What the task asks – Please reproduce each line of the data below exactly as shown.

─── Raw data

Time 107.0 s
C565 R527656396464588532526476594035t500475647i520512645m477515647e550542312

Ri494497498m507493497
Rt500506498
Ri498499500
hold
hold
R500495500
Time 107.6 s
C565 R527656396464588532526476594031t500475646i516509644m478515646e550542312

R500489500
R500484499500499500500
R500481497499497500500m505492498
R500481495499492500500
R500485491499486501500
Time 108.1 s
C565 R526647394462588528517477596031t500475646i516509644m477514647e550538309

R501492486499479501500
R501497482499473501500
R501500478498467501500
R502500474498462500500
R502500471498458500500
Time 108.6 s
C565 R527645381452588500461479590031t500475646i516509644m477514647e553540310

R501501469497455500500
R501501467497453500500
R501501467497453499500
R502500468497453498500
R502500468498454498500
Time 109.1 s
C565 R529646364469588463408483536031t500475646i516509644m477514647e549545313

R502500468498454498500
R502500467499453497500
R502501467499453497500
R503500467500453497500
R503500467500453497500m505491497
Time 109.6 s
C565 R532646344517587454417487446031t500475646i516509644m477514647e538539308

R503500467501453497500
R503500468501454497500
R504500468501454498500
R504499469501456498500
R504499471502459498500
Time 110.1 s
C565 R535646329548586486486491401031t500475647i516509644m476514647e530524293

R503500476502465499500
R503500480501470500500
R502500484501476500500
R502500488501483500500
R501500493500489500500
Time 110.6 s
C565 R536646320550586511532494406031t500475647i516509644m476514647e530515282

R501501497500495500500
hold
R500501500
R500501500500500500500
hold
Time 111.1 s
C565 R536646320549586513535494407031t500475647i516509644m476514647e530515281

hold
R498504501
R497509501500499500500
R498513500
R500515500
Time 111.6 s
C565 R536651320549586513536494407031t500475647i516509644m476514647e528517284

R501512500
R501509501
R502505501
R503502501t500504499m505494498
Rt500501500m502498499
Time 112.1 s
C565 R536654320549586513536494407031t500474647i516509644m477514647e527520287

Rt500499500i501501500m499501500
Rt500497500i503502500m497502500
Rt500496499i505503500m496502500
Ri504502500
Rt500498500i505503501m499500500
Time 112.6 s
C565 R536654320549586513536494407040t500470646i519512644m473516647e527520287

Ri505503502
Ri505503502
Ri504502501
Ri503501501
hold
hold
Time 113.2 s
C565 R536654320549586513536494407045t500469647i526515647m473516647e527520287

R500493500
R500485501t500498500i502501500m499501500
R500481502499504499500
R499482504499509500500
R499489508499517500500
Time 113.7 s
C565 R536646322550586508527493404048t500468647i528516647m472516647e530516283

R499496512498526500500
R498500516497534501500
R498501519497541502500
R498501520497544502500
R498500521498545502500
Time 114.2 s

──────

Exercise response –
Time 107.0 s
C565 R527656396464588532526476594035t500475647i520512645m477515647e550542312

Ri494497498m507493497
Rt500506498
Ri498499500
hold
hold
R500495500
Time 107.6 s
C565 R527656396464588532526476594031t500475646i516509644m478515646e550542312

R500489500
R500484499500499500500
R500481497499497500500m505492498
R500481495499492500500
R500485491499486501500
Time 108.1 s
C565 R526647394462588528517477596031t500475646i516509644m477514647e550538309

R501492486499479501500
R501497482499473501500
R501500478498467501500
R502500474498462500500
R502500471498458500500
Time 108.6 s
C565 R527645381452588500461479590031t500475646i516509644m477514647e553540310

R501501469497455500500
R501501467497453500500
R501501467497453499500
R502500468497453498500
R502500468498454498500
Time 109.1 s
C565 R529646364469588463408483536031t500475646i516509644m477514647e549545313

R502500468498454498500
R502500467499453497500
R502501467499453497500
R503500467500453497500
R503500467500453497500m505491497
Time 109.6 s
C565 R532646344517587454417487446031t500475646i516509644m477514647e538539308

R503500467501453497500
R503500468501454497500
R504500468501454498500
R504499469501456498500
R504499471502459498500
Time 110.1 s
C565 R535646329548586486486491401031t500475647i516509644m476514647e530524293

R503500476502465499500
R503500480501470500500
R502500484501476500500
R502500488501483500500
R501500493500489500500
Time 110.6 s
C565 R536646320550586511532494406031t500475647i516509644m476514647e530515282

R501501497500495500500
hold
R500501500
R500501500500500500500
hold
Time 111.1 s
C565 R536646320549586513535494407031t500475647i516509644m476514647e530515281

hold
R498504501
R497509501500499500500
R498513500
R500515500
Time 111.6 s
C565 R536651320549586513536494407031t500475647i516509644m476514647e528517284

R501512500
R501509501
R502505501
R503502501t500504499m505494498
Rt500501500m502498499
Time 112.1 s
C565 R536654320549586513536494407031t500474647i516509644m477514647e527520287

Rt500499500i501501500m499501500
Rt500497500i503502500m497502500
Rt500496499i505503500m496502500
Ri504502500
Rt500498500i505503501m499500500
Time 112.6 s
C565 R536654320549586513536494407040t500470646i519512644m473516647e527520287

Ri505503502
Ri505503502
Ri504502501
Ri503501501
hold
hold
Time 113.2 s
C565 R536654320549586513536494407045t500469647i526515647m473516647e527520287

R500493500
R500485501t500498500i502501500m499501500
R500481502499504499500
R499482504499509500500
R499489508499517500500
Time 113.7 s
C565 R536646322550586508527493404048t500468647i528516647m472516647e530516283

R499496512498526500500
R498500516497534501500
R498501519497541502500
R498501520497544502500
R498500521498545502500
Time 114.2 s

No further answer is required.